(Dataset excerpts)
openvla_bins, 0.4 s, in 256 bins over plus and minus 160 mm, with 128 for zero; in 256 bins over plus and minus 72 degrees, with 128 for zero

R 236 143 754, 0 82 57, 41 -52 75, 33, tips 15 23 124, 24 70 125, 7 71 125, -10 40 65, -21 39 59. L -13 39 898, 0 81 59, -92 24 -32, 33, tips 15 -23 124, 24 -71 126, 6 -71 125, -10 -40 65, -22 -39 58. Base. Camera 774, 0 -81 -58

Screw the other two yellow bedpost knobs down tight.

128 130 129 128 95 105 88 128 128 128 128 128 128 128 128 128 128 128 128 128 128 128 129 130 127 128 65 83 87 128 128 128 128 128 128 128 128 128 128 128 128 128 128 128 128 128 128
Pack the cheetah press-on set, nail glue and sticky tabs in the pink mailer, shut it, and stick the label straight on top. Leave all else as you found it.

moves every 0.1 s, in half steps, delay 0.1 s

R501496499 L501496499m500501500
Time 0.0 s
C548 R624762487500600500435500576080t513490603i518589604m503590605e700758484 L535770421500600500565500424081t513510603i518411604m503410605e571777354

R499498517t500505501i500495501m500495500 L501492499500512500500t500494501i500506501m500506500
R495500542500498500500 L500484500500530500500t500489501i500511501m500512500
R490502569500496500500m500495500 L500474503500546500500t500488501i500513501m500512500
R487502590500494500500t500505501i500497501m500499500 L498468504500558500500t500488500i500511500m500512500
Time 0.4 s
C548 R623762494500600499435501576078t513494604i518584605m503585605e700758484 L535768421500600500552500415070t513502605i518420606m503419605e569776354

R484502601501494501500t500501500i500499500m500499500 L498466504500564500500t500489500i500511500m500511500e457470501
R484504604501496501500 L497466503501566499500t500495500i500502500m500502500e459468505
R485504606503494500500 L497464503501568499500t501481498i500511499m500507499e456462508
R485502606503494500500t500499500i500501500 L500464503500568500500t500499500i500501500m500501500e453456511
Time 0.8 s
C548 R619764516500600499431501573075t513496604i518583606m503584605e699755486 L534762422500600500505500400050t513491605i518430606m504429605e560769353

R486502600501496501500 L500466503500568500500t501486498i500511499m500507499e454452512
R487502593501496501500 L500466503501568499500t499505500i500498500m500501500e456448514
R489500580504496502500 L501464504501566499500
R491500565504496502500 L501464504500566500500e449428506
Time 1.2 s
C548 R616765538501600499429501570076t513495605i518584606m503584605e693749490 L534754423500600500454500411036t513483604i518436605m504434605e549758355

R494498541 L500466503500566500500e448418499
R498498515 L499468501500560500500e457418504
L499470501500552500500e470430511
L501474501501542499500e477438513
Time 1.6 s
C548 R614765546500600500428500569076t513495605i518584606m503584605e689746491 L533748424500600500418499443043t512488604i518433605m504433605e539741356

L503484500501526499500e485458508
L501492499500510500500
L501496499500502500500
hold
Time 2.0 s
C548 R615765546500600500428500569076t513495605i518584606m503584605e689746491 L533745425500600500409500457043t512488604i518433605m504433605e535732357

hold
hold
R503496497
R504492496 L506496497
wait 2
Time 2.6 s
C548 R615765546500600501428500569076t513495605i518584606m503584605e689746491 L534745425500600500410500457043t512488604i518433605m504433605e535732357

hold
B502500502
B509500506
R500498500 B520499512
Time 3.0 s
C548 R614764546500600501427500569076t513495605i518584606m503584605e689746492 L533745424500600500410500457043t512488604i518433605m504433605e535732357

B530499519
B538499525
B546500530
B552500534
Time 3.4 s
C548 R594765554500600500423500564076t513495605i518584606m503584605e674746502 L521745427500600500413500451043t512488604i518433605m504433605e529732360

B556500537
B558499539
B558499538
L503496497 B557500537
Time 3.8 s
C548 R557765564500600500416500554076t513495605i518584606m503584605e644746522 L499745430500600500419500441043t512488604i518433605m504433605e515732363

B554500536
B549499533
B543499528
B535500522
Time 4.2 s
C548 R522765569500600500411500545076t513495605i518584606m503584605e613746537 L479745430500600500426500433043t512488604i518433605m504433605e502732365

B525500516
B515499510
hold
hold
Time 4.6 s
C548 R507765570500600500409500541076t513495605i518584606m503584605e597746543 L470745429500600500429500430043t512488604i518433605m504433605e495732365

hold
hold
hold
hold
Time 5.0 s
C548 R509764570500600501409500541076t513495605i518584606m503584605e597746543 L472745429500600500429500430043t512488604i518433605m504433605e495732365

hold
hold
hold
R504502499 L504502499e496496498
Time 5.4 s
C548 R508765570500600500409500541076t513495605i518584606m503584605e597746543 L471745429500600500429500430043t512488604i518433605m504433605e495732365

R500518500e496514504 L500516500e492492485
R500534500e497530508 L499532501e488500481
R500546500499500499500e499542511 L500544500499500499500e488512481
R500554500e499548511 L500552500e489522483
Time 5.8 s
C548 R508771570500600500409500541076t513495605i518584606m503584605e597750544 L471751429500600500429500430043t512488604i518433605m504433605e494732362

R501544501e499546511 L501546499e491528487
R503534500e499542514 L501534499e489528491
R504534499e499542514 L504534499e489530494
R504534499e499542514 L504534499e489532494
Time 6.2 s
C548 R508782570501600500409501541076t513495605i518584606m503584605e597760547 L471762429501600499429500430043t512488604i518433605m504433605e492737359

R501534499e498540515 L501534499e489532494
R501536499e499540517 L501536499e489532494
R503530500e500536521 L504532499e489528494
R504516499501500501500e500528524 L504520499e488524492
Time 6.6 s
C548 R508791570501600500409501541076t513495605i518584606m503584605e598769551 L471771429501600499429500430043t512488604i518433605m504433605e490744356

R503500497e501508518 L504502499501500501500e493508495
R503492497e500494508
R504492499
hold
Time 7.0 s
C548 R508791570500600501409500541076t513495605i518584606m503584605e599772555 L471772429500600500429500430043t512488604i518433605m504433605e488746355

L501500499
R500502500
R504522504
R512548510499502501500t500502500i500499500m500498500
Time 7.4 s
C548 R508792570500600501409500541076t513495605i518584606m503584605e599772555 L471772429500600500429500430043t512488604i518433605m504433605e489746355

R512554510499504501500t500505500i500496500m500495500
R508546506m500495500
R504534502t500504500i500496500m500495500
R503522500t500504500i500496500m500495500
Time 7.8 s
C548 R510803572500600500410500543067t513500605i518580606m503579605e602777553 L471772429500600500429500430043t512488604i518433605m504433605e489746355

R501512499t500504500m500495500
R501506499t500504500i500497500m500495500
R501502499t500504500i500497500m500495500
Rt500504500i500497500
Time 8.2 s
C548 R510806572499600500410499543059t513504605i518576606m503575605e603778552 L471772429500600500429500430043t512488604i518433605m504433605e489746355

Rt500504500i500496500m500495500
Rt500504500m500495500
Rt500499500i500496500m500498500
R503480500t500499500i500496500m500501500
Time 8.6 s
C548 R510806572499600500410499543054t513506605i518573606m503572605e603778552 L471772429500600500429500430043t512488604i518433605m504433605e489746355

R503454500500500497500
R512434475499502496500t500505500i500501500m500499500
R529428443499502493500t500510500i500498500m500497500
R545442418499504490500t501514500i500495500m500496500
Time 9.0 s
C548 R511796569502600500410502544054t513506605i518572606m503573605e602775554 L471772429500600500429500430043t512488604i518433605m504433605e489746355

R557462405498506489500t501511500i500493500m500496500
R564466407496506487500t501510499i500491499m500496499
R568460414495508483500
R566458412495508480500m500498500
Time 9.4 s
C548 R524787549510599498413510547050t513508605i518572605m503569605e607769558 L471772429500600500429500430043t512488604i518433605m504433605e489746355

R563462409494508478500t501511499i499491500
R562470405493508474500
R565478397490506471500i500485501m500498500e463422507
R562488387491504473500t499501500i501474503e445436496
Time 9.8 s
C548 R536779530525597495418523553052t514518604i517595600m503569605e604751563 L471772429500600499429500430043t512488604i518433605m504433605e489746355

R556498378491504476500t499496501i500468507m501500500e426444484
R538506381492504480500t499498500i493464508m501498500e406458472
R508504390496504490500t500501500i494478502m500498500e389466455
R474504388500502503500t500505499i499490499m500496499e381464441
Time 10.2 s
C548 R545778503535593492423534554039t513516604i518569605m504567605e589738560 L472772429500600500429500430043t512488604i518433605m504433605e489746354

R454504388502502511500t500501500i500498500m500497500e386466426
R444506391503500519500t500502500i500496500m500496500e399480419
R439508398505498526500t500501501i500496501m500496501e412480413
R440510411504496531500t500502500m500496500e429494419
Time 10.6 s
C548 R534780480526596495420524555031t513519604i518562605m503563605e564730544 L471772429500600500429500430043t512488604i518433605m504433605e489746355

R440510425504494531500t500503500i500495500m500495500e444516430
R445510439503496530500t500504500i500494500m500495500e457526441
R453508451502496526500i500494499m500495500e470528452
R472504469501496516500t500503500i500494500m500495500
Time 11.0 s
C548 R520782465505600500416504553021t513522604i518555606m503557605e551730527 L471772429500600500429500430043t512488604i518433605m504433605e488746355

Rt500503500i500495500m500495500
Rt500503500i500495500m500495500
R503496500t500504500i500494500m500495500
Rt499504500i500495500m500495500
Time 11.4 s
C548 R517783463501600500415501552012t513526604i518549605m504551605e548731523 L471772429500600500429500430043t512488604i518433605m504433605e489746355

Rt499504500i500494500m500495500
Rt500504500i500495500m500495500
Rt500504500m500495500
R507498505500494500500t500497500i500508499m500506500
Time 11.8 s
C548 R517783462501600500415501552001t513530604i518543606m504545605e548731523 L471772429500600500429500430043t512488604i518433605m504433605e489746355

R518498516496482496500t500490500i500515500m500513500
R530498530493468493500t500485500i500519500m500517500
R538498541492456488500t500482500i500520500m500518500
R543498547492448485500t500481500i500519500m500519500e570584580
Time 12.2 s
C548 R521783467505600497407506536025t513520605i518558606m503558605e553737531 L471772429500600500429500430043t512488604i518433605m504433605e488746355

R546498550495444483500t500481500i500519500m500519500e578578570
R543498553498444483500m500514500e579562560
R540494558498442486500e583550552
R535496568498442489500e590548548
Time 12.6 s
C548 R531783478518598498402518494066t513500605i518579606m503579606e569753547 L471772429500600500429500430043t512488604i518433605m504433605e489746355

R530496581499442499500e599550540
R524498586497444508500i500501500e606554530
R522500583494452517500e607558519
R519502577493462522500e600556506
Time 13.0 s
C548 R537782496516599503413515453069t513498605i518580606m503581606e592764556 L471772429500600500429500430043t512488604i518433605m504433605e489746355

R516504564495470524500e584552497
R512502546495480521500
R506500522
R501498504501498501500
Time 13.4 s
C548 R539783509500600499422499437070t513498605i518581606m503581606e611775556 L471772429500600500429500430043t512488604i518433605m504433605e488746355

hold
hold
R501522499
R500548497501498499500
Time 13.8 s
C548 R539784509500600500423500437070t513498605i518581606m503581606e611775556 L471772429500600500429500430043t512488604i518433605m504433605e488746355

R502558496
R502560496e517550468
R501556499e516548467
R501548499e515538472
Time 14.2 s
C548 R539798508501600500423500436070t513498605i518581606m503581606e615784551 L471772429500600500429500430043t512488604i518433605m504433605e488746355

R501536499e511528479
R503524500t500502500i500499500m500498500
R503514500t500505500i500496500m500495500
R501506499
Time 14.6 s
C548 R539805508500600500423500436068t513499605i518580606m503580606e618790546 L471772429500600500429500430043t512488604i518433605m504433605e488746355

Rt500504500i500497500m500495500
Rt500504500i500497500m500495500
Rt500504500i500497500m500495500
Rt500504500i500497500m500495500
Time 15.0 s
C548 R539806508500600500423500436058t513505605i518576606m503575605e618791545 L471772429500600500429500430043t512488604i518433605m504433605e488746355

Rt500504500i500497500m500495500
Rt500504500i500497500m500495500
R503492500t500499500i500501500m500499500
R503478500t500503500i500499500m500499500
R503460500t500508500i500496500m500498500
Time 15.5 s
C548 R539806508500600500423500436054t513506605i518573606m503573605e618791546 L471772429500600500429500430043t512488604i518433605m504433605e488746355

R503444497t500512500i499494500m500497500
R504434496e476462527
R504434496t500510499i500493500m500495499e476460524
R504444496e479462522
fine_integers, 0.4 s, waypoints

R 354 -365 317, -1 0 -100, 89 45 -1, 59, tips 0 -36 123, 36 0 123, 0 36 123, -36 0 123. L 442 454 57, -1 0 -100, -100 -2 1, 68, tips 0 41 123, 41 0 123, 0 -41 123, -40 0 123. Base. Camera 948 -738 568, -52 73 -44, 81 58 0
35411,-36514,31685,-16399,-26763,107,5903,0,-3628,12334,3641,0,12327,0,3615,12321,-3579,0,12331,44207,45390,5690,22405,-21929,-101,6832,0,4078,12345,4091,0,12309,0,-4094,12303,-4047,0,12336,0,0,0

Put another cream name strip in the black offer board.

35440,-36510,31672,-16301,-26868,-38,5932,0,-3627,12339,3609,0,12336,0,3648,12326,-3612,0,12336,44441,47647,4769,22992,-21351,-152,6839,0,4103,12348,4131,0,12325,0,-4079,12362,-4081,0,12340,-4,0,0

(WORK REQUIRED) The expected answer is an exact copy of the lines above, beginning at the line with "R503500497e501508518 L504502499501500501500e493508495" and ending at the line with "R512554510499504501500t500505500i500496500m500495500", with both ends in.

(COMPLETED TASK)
R503500497e501508518 L504502499501500501500e493508495
R503492497e500494508
R504492499
hold
Time 7.0 s
C548 R508791570500600501409500541076t513495605i518584606m503584605e599772555 L471772429500600500429500430043t512488604i518433605m504433605e488746355

L501500499
R500502500
R504522504
R512548510499502501500t500502500i500499500m500498500
Time 7.4 s
C548 R508792570500600501409500541076t513495605i518584606m503584605e599772555 L471772429500600500429500430043t512488604i518433605m504433605e489746355

R512554510499504501500t500505500i500496500m500495500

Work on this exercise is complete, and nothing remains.